With Broken, that can be done whenever.  I have no set deadline or timeframe.  When I can, I will continue work on it.

However, my one big goal was to get something out THIS YEAR.  With the year half gone, I need to get moving.  And I feel the urge with Pirouette.  I’m using a mix of methods for this.  Some HTRYN methods and some of my own.  Also Holly Lisle’s One Pass Revision methods. Going to be notecarding soon, to figure out how the scenes are working (or not working).  I need to get a handle on Alisia and Lucien’s relationship arc.  Also Raelan’s (the villain).  I may go through them separately and then string it all back to together once it’s good.  I’ll be rewriting some things.  Refiguring others.  I’m also going through every single crit I got and making notes.  I thought I’d remember and I didn’t remember alot of it (this is from last year on the 2nd draft).  Some things I fixed in the 3d draft, but there’s still alot that’s messed up.  I’m also going to be doing some Tarot readings and some journal entries in Alisia’s voice.  I might write some in longhand.  Basically, I’m using a bunch of things that I think will help.  And I want to get through this rather quickly (not crappy, mind you, just quickly) so I can get it to my critiquers. 

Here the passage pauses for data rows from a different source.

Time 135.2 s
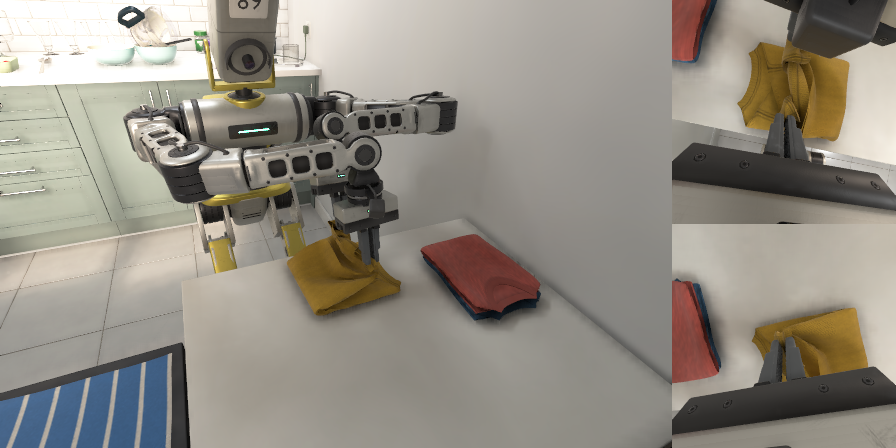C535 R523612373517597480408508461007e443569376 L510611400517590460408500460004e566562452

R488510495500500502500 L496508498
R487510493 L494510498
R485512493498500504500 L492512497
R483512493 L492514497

I hope this will be it (ha, I said that last time) and I can move forward.  My idea is to get it to be the best it can be, using all of the things I’ve learned and using my critters’ insight.  I’m hoping I can nail it, or at least come close, this go-around.

I made a discovery while reading one of my critter’s notes.  The 2nd draft sucked.  Yeah, it had its good points, but most of it was awful.  Granted, I wrote it in 2007 almost completely with voice recognition software (and, despite my fearsome editing skills, I still missed a ton of mis-recognitions 😦  ) and well….I’ve gotten better over the past 3 years.  I think I can do a better job.

But I believe in the story.  I wouldn’t be working myself into a tizzy if I didn’t.  Sure, I could move on, but regardless if this book gets published, I need to learn to revise/edit.  Although I might be one of those writers that just does multiple drafts.  Hopefully, I’ll get a clue.  Meantime, I’ll be plugging away at Pirouette.  It needs to shine.